Nove mil hectares ardidos, uma perda de biodiversidade e identidade que não se consegue estimar. Cinco anos após o incêndio que devastou quase 90% da Mata Nacional de Leiria, voltamos ao terreno para perceber como é que se renasce das cinzas.
Quando o incêndio que consumiu a Mata Nacional começou, o segundo-comandante Mário Silva não estava nos Bombeiros da Marinha Grande. Tinha sido chamado horas antes para reforçar aquele que foi o primeiro grande incêndio do dia na região de Leiria, com ignição em Alcobaça. “Era um domingo, estava a fazer o almoço quando me ligaram e perguntaram se tinha a mala feita. Respondi que, como sempre, tinha e fui”, recorda. Só voltaria a casa três dias depois. “A comida até foi para o lixo, ninguém tinha apetite para comer.”
Às 22h00, quando teve ordem de substituição e voltou à sua corporação, “o cenário era dantesco”. “O incêndio já tinha passado três concelhos a uma velocidade nunca antes vista e avançava em linha reta, numa frente fina, parecia que tinha vida própria”, continua Mário Silva, afirmando que a prioridade era, como é sempre, defender casas e povoações. “Sentimo-nos muitas vezes na posição do diabo, a escolher o que arde, mas o vento estava de sul, que não é nada habitual.”
O que restou daqueles dias de horror em outubro de 2017 foi, como diz, uma sombra do que era.

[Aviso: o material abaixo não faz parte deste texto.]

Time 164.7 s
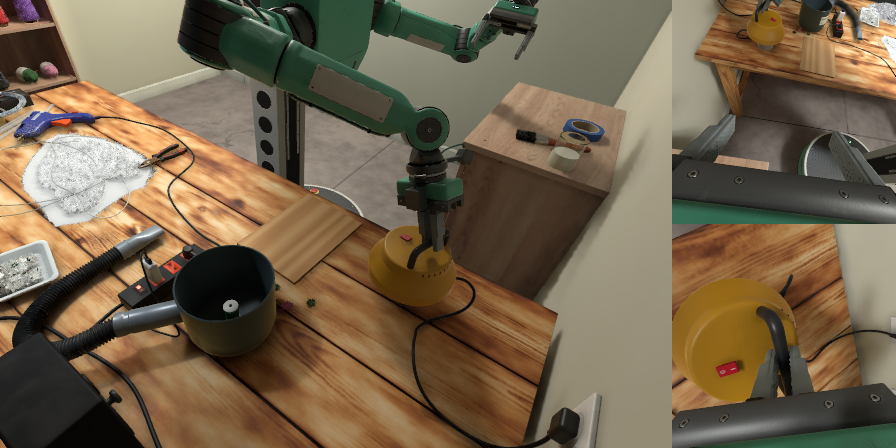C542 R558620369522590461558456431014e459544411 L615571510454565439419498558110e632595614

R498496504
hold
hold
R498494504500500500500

Dos mais de 11 mil hectares de plantação ficaram apenas 14%, ou seja, pouco mais de 1,5 mil hectares numa zona que, como afirma o segundo-comandante, “o fogo quis poupar”. E ainda que a maior parte do incêndio tenha sido extinto ao segundo dia pela chuva, os Bombeiros da Marinha Grande estiveram até ao Natal a receber alertas de reacendimentos e falsos alarmes: “A sensação de orgulho que sentia quando lá passava foi substituída por um nó na garganta. E qualquer alerta para aquela zona continua a mexer connosco”.

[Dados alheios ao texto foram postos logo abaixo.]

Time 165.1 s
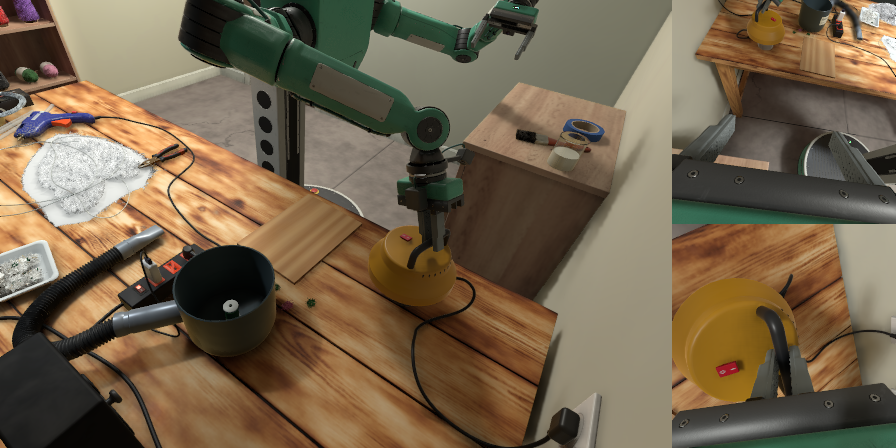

Cinco anos depois, os trabalhos de recuperação avançam, com foco na reflorestação e na devolução de espaços às populações. Segundo dados do Instituto da Conservação da Natureza e das Florestas (ICNF), já foram rearborizados 1,9 mil hectares, enquanto 1,8 mil hectares estão em processo de regeneração natural. Tem sido um esforço conjunto entre Estado e sociedade civil, desde a população da Marinha Grande até às empresas, que também sentem a responsabilidade de restaurar um dos principais marcos naturais do nosso país.

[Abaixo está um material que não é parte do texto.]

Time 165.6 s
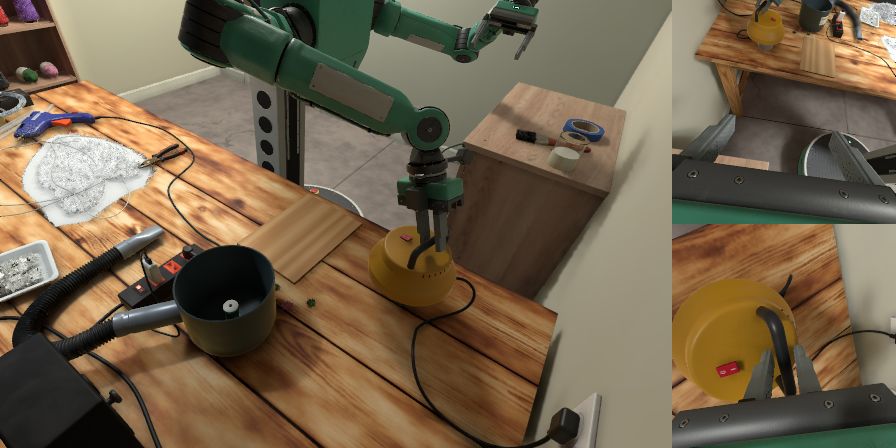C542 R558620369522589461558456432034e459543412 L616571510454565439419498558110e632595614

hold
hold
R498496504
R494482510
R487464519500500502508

Nesta nova temporada de Bravos Heróis, a quarta, a atenção foca-se nos esforços que todos os atores sociais têm feito para criar um país mais sustentável em todas as suas dimensões, uma vez que para proteger as florestas e garantir um Portugal sem fumo também está dependente da construção de uma sociedade equilibrada e sustentável. “Sustentabilidade que não se circunscreve ao ambiente”, aponta o presidente da Tabaqueira, Marcelo Nico. “E é por isso que, não só na nossa organização, como na vida, olhamos para a sustentabilidade a 360º.”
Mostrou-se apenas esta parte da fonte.